The large language model revolution is shifting state of the art AI research out of the reach of ordinary AI laboratories. Apart from the fact that this relegates the power of this technology to a few big players, forcing the research community to be reliant on their APIs, and removing the ability of external researchers to probe these models for safety concerns, it also represents an impractical road to scaling that leads to an innovative wall.
IEEE Spectrum
Dylan Patel of the consultancy SemiAnalysis says, “We won’t be able to make models bigger forever. There comes a point where even with hardware improvements, given the pace that we’re increasing the model size, we just can’t.” And so, the study and development of technology with smaller models now matters more than ever.
Last year, DeepMind showed (and researchers at Meta, Nvidia and Stanford confirmed) that training smaller models on far more data could significantly boost performance. Additionally, Patel brings up the promising “mixture of experts” technique which is training smaller, specialized sub-models for various tasks rather than using a large, more general model.
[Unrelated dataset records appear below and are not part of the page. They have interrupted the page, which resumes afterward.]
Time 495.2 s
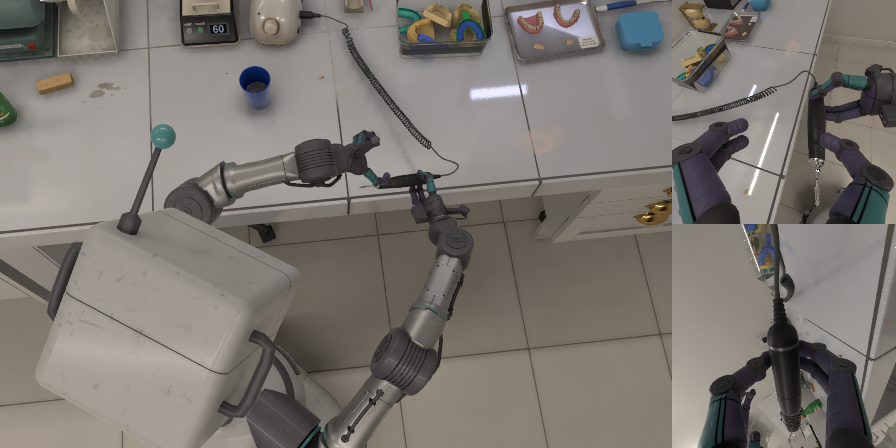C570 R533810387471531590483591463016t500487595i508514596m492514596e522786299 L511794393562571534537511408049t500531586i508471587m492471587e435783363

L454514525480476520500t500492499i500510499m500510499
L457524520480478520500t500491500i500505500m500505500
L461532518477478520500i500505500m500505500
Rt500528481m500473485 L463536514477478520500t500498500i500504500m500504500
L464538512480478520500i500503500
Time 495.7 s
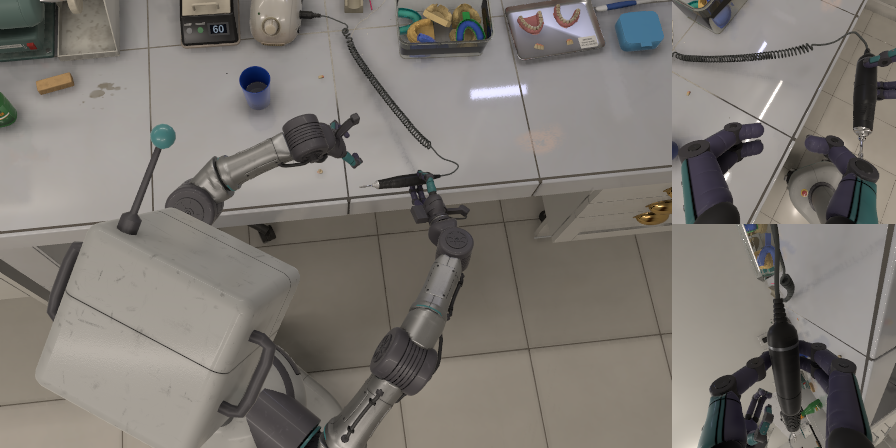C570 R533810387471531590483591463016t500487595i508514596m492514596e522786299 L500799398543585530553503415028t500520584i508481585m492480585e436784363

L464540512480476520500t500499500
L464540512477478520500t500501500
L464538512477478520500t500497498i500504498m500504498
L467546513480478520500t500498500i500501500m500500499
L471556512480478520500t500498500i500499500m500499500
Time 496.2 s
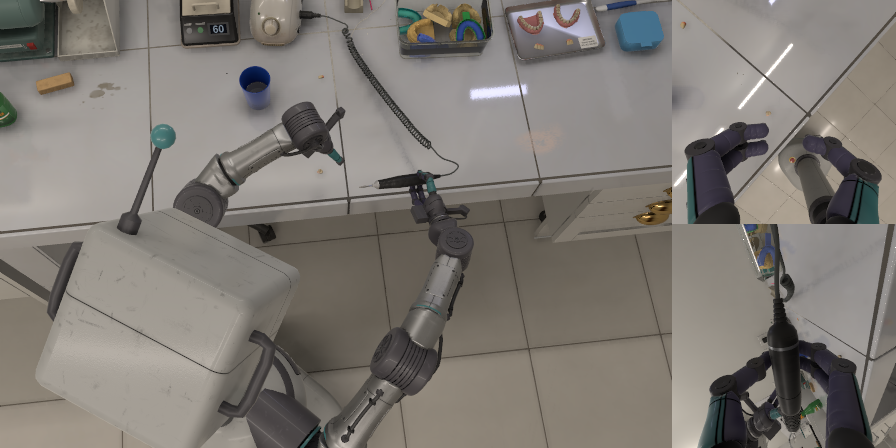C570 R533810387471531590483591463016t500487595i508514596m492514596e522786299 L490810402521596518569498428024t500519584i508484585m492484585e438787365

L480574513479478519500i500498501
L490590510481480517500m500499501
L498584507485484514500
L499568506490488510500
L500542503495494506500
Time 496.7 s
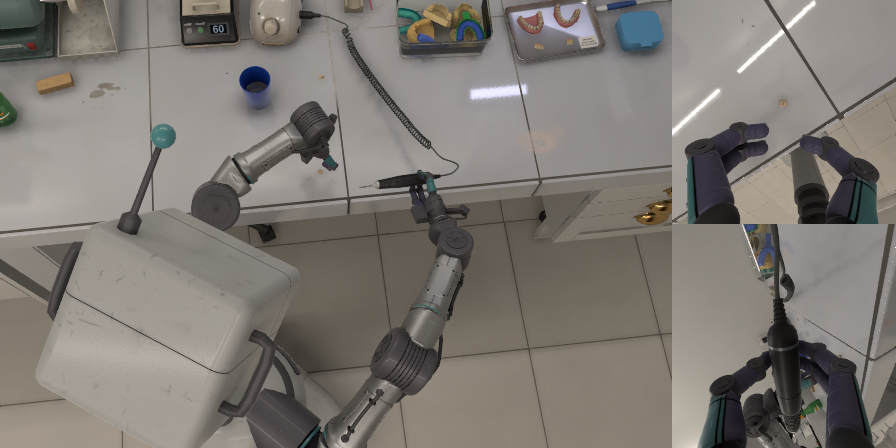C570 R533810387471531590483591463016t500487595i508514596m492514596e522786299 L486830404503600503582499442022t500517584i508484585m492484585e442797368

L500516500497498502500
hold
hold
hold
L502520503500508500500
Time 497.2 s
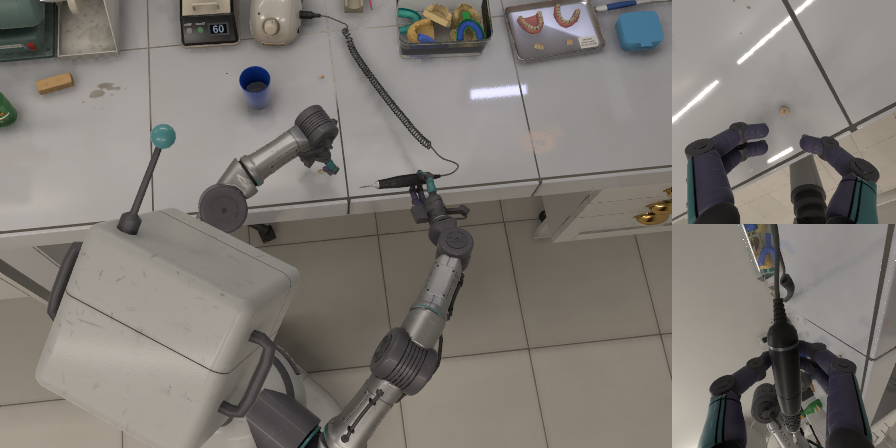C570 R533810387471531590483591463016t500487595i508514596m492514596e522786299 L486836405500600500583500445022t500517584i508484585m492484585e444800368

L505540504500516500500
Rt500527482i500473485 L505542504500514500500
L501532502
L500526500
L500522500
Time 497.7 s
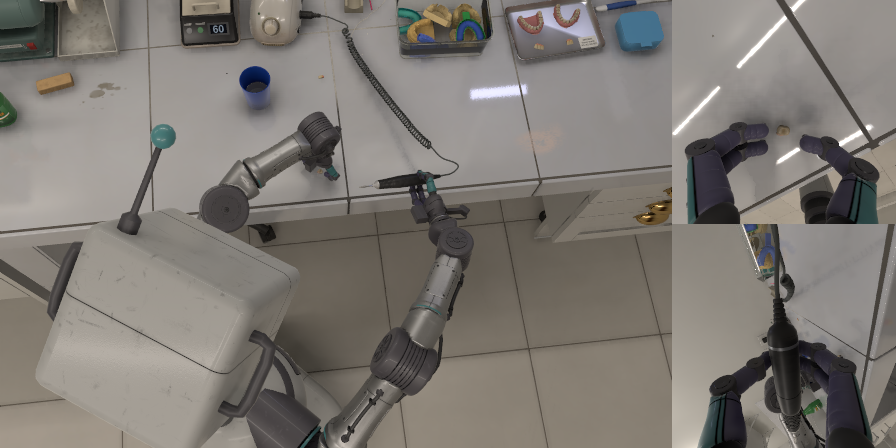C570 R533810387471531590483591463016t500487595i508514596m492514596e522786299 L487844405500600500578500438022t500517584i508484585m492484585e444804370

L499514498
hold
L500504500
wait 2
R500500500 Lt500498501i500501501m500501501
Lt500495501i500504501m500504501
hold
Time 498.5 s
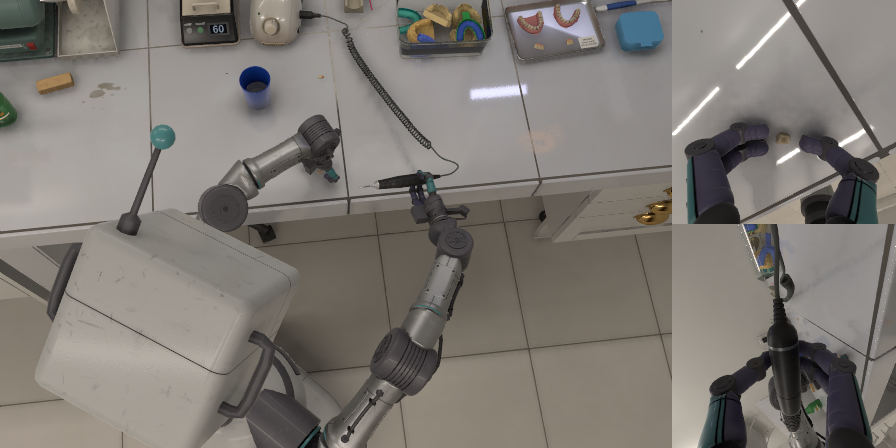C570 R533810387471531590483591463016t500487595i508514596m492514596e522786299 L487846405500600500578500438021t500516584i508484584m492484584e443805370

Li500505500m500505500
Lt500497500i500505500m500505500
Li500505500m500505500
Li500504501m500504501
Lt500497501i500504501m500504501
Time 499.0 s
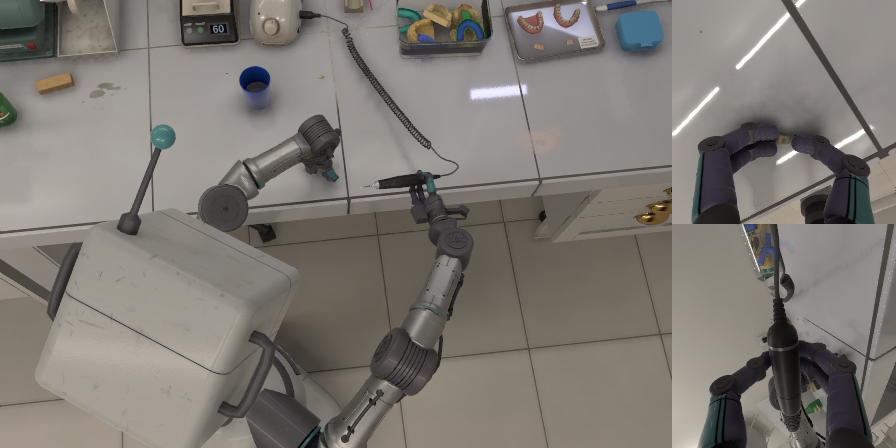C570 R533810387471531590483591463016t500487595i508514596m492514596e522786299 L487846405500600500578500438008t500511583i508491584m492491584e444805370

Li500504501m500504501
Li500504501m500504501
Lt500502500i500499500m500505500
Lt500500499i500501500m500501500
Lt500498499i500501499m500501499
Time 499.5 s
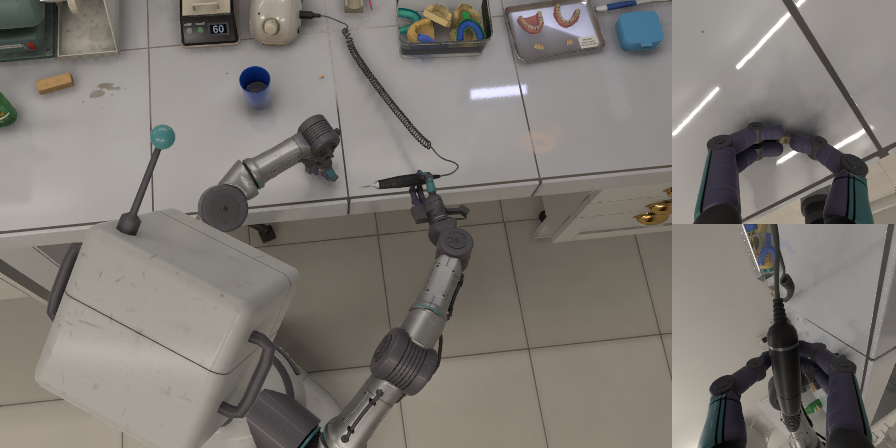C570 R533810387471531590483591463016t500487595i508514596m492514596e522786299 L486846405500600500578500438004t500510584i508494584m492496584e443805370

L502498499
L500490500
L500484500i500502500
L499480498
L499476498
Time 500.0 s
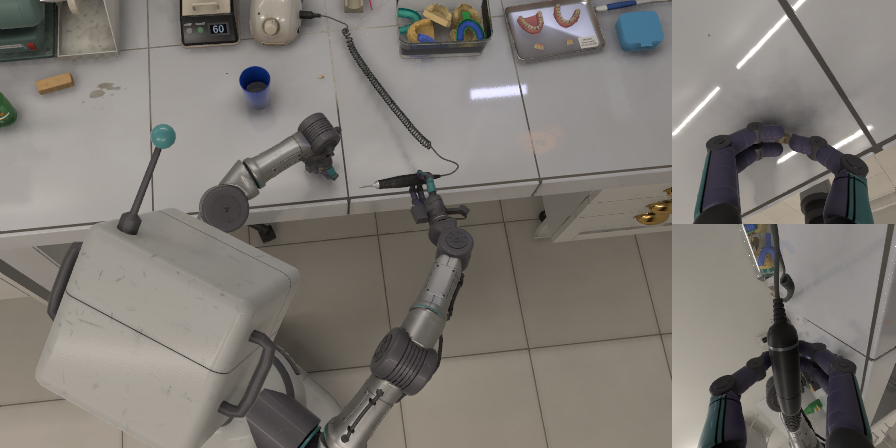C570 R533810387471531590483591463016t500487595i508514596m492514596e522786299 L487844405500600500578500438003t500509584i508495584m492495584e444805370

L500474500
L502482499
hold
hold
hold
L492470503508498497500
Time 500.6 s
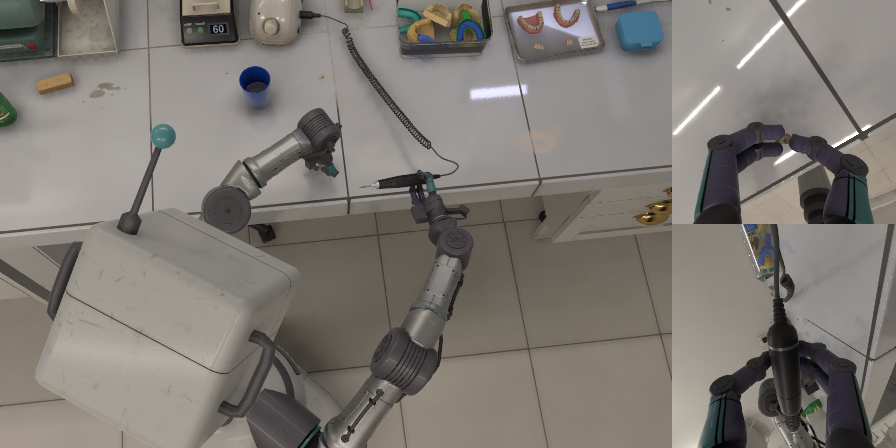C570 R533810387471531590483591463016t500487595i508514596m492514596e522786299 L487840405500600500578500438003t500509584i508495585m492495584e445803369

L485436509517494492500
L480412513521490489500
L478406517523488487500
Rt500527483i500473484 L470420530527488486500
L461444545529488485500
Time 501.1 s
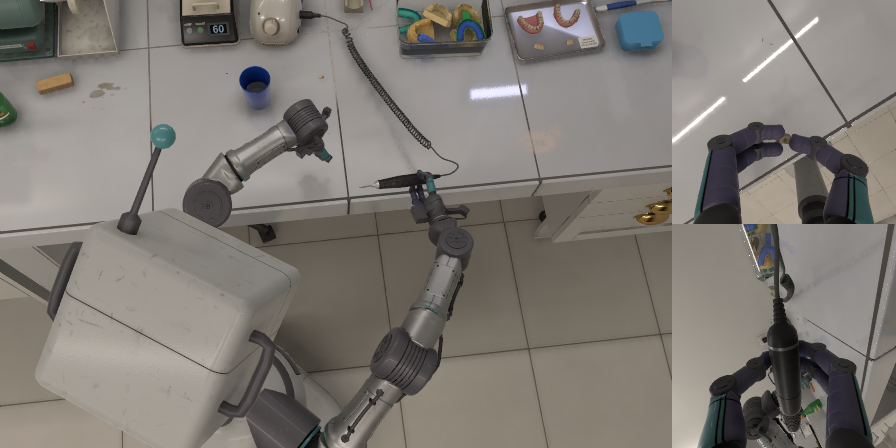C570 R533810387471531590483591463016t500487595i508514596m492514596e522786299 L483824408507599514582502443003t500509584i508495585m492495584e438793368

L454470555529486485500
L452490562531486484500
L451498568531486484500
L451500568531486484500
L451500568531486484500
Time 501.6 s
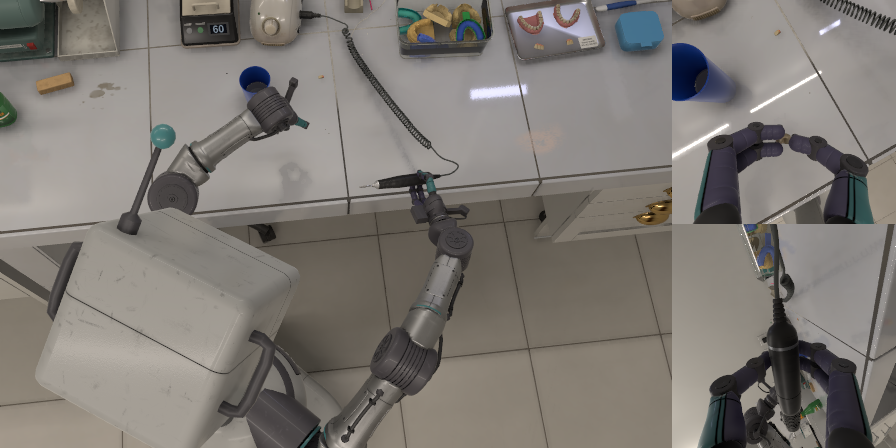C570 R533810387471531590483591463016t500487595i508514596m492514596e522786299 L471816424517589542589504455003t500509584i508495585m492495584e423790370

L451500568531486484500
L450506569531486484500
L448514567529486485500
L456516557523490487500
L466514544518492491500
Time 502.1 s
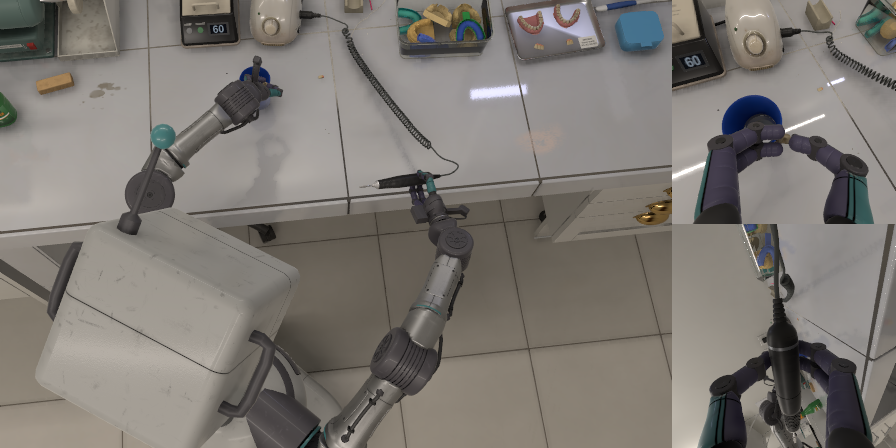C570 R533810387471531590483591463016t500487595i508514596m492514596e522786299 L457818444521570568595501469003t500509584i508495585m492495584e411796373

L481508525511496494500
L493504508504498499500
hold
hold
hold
He and Sara Hooker, research leader Cohere For AI, also talk about exploiting the sparsity of models to compress them, by finding ways to remove empty parameters from the model.
Still, Patel concedes that the large model paths have their necessary place in research and development. “The max size is going to continue to grow, and the quality at small sizes is going to continue to grow,” he says. “I think there’s two divergent paths, and you’re kind of following both.”